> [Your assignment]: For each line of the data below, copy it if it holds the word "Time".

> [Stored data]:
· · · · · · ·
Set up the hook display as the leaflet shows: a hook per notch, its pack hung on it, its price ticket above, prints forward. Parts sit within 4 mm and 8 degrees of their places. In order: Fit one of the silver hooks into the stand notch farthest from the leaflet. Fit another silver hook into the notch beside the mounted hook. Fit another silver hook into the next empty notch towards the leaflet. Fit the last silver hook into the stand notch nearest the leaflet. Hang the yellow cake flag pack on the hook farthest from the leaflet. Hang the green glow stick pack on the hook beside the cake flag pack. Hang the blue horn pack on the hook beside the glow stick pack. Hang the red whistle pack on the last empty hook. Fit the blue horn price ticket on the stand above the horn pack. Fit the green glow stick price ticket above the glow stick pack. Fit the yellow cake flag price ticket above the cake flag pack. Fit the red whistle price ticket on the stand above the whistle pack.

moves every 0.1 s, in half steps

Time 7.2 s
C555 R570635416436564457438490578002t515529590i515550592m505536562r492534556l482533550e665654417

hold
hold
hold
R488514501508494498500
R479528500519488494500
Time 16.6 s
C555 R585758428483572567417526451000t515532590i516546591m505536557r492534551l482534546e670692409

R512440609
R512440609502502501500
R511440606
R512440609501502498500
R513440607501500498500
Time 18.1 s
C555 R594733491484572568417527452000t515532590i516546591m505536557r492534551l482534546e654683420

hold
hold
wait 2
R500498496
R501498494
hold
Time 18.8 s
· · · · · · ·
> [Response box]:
Time 7.2 s
Time 16.6 s
Time 18.1 s
Time 18.8 s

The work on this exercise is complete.